Judy Heumann has used her first 18 months at the World Bank, wanting to amplify the voices of disabled populations which she worries are not heard in global and regional efforts to promote fair and lasting development. In a recent trip to Africa, for example, Heumman and Bank staff met with government officials and NGOs in Ethiopia, South Africa, and Uganda to see first-hand the disability efforts of local communities and how the World Bank could better help them in their work.
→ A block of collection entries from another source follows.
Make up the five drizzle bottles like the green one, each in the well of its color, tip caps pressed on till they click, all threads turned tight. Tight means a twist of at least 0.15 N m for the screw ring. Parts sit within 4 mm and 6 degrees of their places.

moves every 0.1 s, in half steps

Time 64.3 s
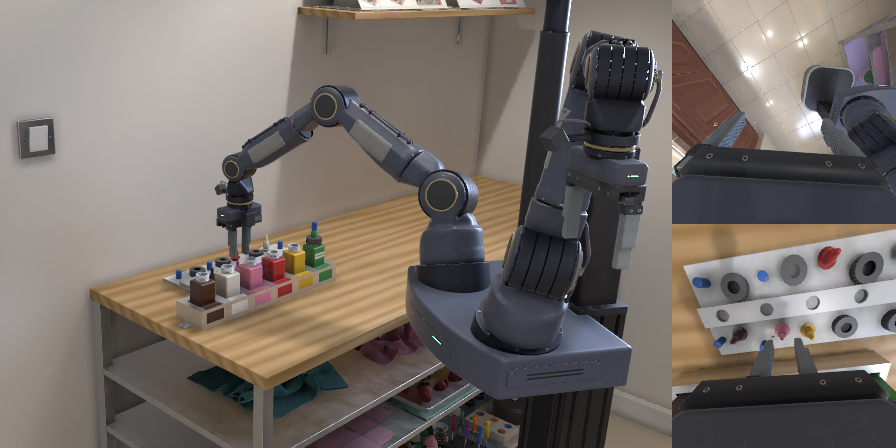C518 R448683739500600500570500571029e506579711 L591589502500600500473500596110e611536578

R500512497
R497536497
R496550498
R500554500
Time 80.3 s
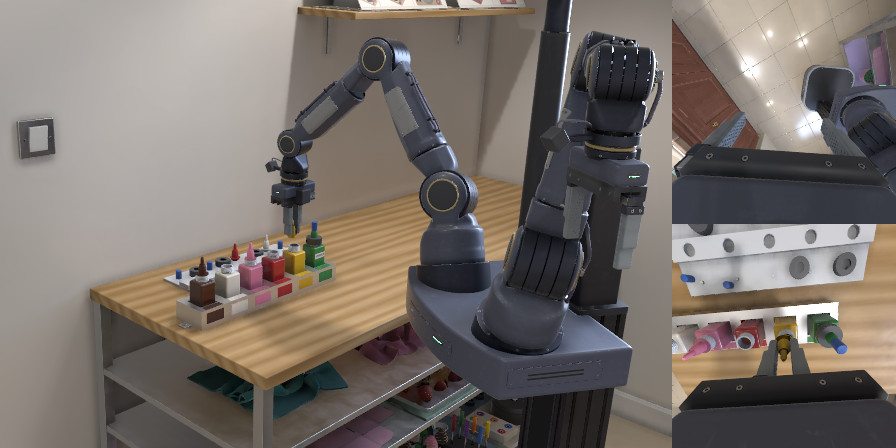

Because people with disabilities are among some of the most marginalized in the world today, Heumann worries that the implications of HIV infection for them has been largely ignored. Every major risk factor linked to HIV infection is also present in disabled populations. Disabled people are significantly more likely than their non-disabled peers to live in poverty, to be illiterate and to be unemployed. Heavily stigmatized, they are often barred from taking part in the social, legal, religious and political affairs of their communities. Too often, disabled people are also incorrectly assumed to be sexually inactive, unlikely to use intravenous drugs and alcohol and at little risk for abuse or violence. | |  | | | Judy Heumann, the World Bank Group’s Adviser on Disability and Development | “Some people think that people living with disabilities are not sexually active, but they’re as active as everyone else,” says Heumann. Another problem, she says, is that abuse against disabled women is quite high and so it’s common that they have multiple sex partners and are acquiring AIDS. Over the past year, Heumann joined forces with two powerful allies to undertake a Global Survey of HIV/AIDS among disabled populations—Nora Groce of the Yale School of Public Health, and Debrework Zewdie, Director of the World Bank’s Global HIV/AIDS Program. As a result of their collective efforts, a global survey was distributed to over 3000 organizations, advocates and activities in July 2003, has thus far yielded hundreds of responses from 57 countries. Although collection and analysis of the survey is still underway, interim results show the following: - HIV/AIDS is a significant and almost wholly unrecognized problem among disabled populations worldwide;
- While all individuals with disability are at risk for HIV infection, subgroups within the disabled population—most notably women with disability, disabled members of ethnic and minority communities, disabled adolescents and disabled individuals who live in institutions, are at especially increased risk; and
- HIV/AIDS educational, testing and clinical programs are largely inaccessible to individuals with disability.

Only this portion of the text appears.